Coupling kinetic and continuum using data-driven maximum entropy distribution
Mohsen Sadr, Qian Wang, M. Hossein Gorji

TL;DR
This paper introduces a data-driven approach using maximum entropy distributions to improve hybrid kinetic-continuum flow simulations, enabling better boundary conditions and switching criteria with promising accuracy and efficiency.
Contribution
The study develops a novel MED-based coupling framework employing GPs and ANNs for efficient distribution prediction and a Fisher information-based criterion for solver switching.
Findings
Accurate recovery of bi-modal densities using MED estimators
Successful integration of MED into DSMC-SPH hybrid simulations
Achieved good agreement with benchmark solutions and improved speed
Abstract
An important class of multi-scale flow scenarios deals with an interplay between kinetic and continuum phenomena. While hybrid solvers provide a natural way to cope with these settings, two issues restrict their performance. Foremost, the inverse problem implied by estimating distributions has to be addressed, to provide boundary conditions for the kinetic solver.

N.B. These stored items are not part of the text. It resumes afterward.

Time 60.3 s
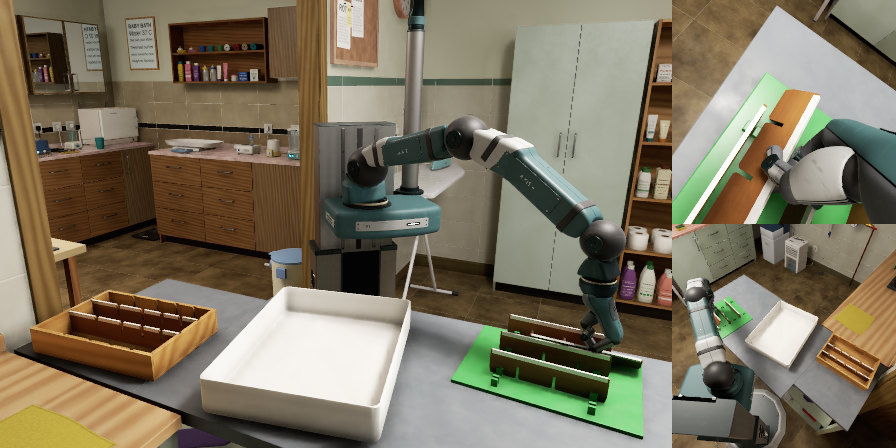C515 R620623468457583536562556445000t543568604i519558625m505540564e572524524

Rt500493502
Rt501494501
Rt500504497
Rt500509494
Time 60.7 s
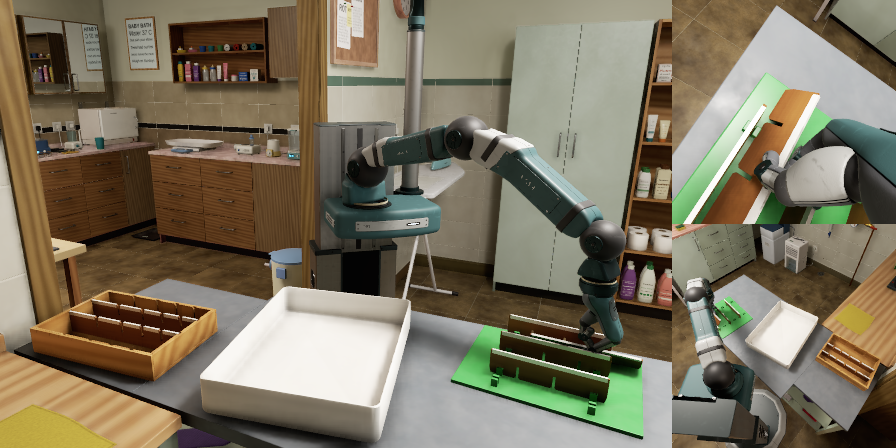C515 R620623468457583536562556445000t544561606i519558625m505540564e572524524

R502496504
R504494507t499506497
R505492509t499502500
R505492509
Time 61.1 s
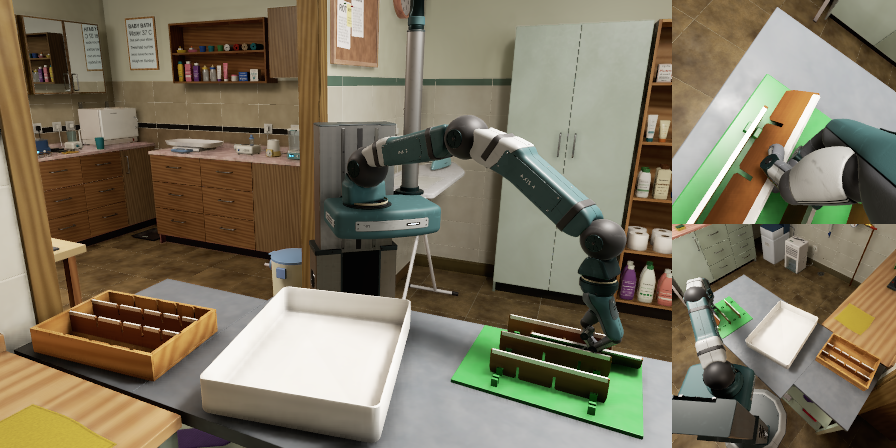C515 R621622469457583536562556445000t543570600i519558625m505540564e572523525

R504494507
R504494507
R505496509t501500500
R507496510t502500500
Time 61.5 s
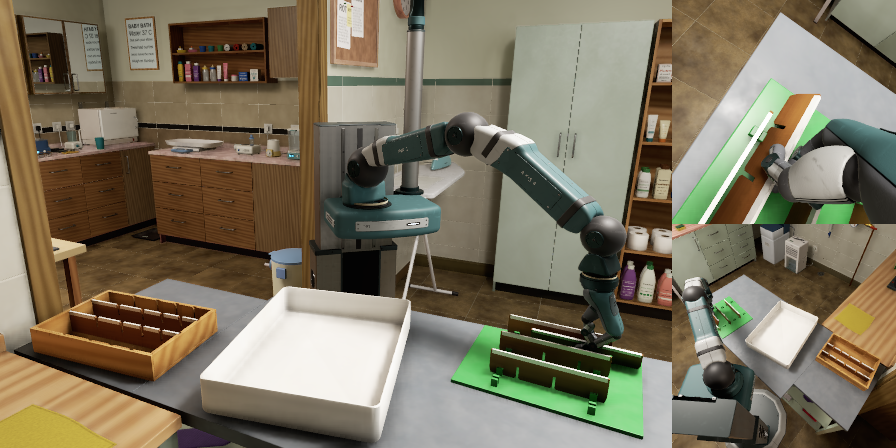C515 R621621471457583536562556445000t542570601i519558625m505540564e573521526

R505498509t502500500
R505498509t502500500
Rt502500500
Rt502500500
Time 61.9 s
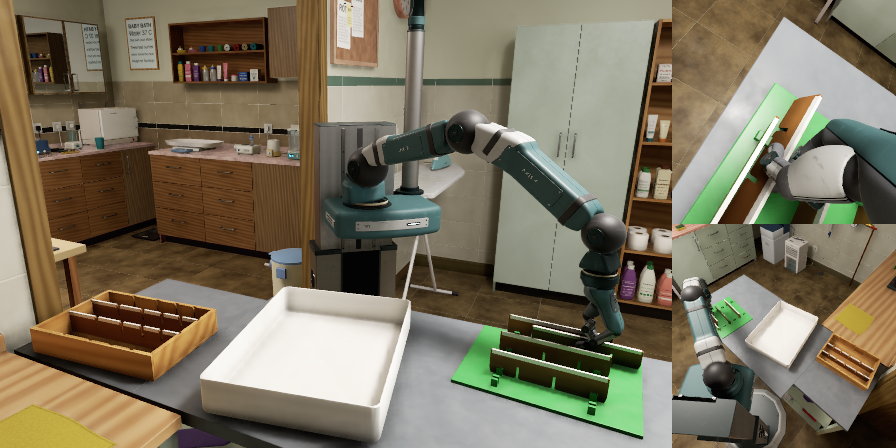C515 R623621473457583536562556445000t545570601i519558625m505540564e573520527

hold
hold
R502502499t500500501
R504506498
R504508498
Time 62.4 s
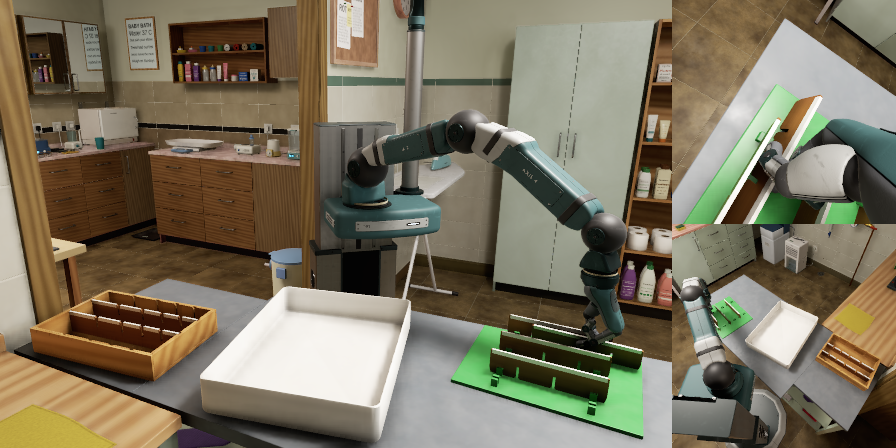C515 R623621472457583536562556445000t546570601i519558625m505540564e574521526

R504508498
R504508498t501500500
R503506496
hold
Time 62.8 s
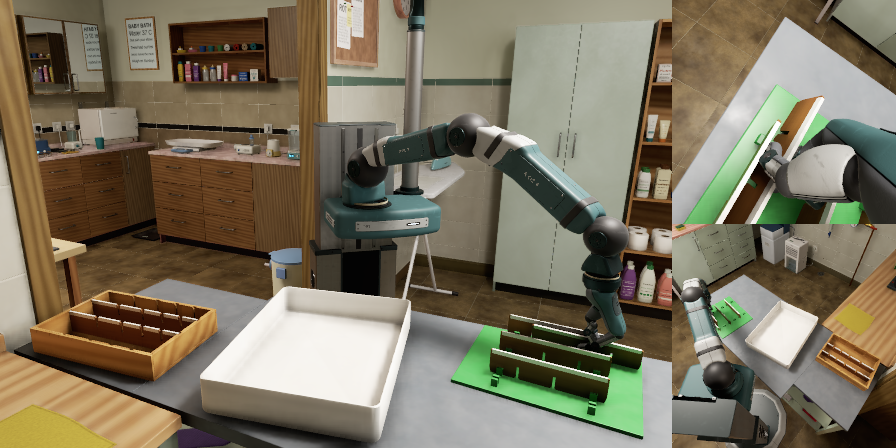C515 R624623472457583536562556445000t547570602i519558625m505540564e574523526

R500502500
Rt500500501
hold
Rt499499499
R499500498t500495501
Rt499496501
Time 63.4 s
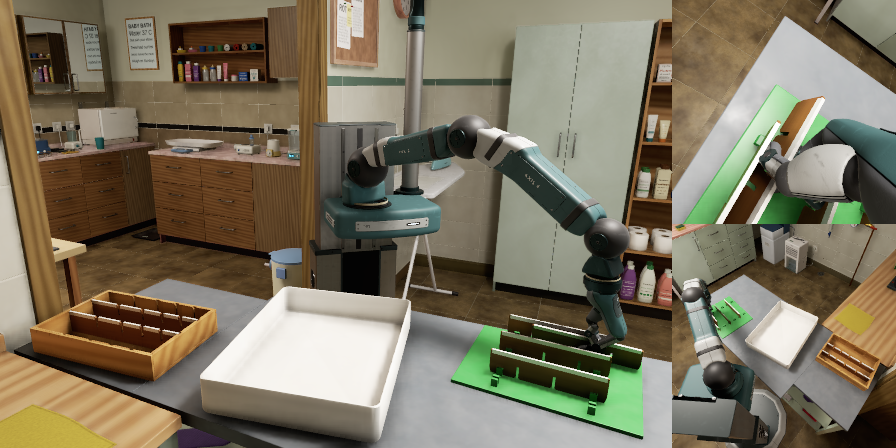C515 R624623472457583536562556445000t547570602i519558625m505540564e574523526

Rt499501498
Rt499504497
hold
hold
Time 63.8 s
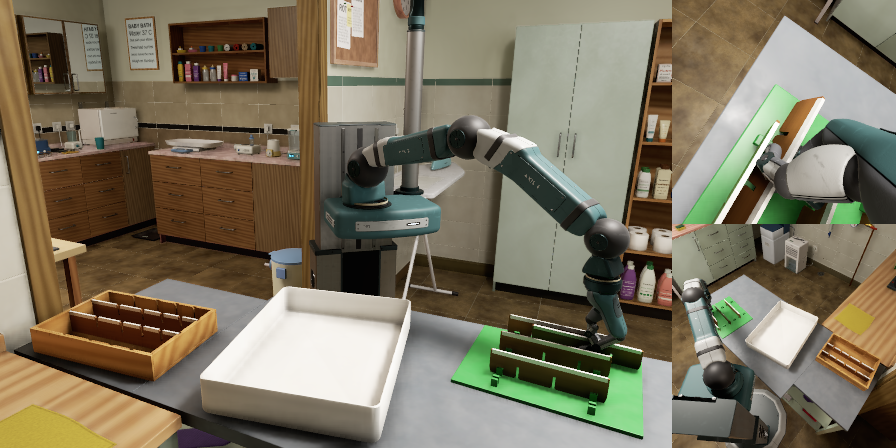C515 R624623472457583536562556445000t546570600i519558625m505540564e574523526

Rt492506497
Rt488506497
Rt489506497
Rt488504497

The next issue comes from defining a robust yet accurate switching criterion between the two solvers. This study introduces a data-driven kinetic-continuum coupling, where the Maximum-Entropy-Distribution (MED) is employed to parametrize distributions arising from continuum field variables. Two regression methodologies of Gaussian-Processes (GPs) and Artificial-Neural-Networks (ANNs) are utilized to predict MEDs efficiently. Hence the MED estimates are employed to carry out the coupling, besides providing a switching…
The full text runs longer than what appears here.